A staired alleyway in Assisi
But somehow we missed it. Partly because it was raining lightly and partly because we weren’t really paying attention. The town is beautiful, built on the side of a hill with winding streets with buildings right at the road forming a canyon like atmosphere. Anyway before we knew it we were at the Basilica of St.Francis – the end of town. It was still early so we decided to grab and bite to eat and get out of the rain. We ate a ham and cheese croissant and a cheese pizza at the Ristorante San Francesco. When we finished eating we decided to walk back to the city center and look around again. As we walked the rain got less and less. We arrived at the center of town and looked for a shop called Gran Café to get some baci and other goodies. We met up with Judy and Cherie who were just wandering around. The four of us then headed back down to the Basilica. The upper Basilica (oh, I forgot to tell you that there are two Basilicas for St.
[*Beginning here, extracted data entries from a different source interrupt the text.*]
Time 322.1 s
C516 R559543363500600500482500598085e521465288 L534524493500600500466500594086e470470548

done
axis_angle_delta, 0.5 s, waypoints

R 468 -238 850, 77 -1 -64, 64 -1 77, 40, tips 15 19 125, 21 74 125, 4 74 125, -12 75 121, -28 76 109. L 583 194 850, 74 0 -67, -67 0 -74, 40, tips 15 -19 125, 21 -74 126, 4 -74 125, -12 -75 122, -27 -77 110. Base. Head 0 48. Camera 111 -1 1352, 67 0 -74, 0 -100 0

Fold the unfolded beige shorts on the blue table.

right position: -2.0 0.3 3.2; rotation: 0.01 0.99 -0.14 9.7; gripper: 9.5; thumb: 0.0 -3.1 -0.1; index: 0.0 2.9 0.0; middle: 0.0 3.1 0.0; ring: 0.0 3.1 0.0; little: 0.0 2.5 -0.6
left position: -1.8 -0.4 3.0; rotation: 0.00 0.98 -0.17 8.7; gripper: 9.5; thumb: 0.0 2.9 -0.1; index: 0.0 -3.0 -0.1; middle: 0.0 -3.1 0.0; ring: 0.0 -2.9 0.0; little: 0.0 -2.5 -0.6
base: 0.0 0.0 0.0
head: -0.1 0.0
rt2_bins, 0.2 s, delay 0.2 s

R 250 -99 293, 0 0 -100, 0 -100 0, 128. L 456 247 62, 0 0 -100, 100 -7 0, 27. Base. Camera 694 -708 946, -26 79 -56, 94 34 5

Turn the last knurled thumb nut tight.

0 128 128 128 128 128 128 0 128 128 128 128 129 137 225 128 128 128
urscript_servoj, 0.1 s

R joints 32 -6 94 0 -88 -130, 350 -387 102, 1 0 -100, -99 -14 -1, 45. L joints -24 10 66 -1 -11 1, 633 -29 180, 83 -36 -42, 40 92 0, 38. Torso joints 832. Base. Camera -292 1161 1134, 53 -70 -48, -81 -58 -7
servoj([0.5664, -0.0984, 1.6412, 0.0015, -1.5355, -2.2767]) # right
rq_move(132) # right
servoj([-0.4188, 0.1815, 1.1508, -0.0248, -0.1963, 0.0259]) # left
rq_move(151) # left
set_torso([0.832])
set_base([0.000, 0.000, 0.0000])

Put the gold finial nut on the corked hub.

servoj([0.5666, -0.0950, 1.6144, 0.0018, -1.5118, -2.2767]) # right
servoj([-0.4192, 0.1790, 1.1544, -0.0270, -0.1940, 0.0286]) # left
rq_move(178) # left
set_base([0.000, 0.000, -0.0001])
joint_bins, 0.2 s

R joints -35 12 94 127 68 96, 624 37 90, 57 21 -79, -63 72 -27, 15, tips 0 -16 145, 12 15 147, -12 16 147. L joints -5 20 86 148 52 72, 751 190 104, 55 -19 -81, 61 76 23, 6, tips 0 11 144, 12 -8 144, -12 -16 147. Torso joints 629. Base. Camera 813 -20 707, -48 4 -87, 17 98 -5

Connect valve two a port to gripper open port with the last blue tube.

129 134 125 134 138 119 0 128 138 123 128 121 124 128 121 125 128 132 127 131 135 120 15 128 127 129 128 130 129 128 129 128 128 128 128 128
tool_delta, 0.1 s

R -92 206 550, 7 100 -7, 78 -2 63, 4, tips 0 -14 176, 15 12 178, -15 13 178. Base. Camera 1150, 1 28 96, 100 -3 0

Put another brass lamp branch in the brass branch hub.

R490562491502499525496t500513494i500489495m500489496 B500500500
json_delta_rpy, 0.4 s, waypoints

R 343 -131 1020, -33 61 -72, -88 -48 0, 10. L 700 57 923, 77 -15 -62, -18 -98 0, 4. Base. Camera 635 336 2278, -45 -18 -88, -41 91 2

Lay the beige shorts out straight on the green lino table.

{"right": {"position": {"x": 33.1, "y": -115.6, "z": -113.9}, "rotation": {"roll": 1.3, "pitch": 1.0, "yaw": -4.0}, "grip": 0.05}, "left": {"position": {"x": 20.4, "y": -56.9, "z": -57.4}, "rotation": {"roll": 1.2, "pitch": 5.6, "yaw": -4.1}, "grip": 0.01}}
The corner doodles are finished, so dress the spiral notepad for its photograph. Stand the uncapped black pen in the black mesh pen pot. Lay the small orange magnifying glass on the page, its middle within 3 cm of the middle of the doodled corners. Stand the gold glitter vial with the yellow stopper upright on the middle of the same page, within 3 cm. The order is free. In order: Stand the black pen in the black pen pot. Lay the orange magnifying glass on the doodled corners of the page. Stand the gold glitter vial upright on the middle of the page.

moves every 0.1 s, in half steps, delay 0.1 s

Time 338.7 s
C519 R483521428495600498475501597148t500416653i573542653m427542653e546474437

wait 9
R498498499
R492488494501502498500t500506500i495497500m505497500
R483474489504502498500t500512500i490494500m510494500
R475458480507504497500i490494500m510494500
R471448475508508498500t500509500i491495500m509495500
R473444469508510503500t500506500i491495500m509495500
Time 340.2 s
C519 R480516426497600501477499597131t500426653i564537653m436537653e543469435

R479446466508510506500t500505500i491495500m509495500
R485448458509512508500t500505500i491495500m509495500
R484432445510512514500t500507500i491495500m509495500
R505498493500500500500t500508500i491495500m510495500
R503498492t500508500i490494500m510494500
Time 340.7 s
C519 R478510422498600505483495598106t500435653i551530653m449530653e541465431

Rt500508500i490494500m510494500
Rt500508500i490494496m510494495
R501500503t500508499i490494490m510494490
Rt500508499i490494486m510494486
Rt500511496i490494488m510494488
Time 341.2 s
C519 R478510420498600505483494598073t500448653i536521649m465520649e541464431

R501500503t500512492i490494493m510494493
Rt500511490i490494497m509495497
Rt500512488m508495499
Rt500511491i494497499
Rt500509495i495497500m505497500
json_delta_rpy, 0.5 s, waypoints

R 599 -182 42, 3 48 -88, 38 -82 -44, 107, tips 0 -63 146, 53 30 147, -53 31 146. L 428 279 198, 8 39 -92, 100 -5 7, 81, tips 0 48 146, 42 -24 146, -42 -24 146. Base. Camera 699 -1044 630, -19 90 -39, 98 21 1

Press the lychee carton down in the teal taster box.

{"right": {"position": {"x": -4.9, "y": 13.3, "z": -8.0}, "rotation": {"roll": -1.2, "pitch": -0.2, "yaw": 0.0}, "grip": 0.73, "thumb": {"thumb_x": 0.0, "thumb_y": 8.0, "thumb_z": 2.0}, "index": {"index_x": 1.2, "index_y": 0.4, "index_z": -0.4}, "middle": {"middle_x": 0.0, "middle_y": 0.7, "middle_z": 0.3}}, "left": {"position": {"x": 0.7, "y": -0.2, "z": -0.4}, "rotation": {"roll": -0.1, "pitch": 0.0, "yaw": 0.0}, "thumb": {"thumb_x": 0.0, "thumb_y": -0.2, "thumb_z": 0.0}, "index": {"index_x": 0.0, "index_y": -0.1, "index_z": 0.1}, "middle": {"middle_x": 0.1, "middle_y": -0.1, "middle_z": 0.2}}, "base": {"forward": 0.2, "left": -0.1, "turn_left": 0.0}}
Francis) has some beautiful frescoes and was very peaceful and simple. Then we went into the lower Basilica and in here there was more elaborate artwork and was more heavily decorated. I enjoyed the upper Basilica much more than the lower one. Now it was time to meet the group and head to the bus for our ride to our new hotel near Radda in Chianti.

The drive took a little over two hours and we learned some history of the area. Christopher told us the story of the Battle of LakeTrasimeno as we drove around the Lago Trasimeno. Once we crossed into Tuscany we drove near to Cortona (which we could see in the near distance) – this is the place where the story Under the Tuscan Sun takes place. Christopher decided to give us some time to relax and not have to listen to him talk. So we ended up watching a part of Under the Tuscan Sun for the rest of the drive to the hotel. We arrived at the hotel in the dark so we couldn’t see the wonderful Tuscan landscape that surrounded us.

We checked into the My One Hotel and had a little time to get settled into our rooms and freshen up for dinner. Tonight dinner was at the hotel and we didn’t have a choice of food – it was already decided. The menu was as follows . . . vegetable lasagna, pork loin and a dark chocolate brownie for dessert.  It had been a long day and after the very delicious meal the hotel provided it was time to get some rest. Back in the room we settled in for the night. I can’t wait to see more of Tuscany.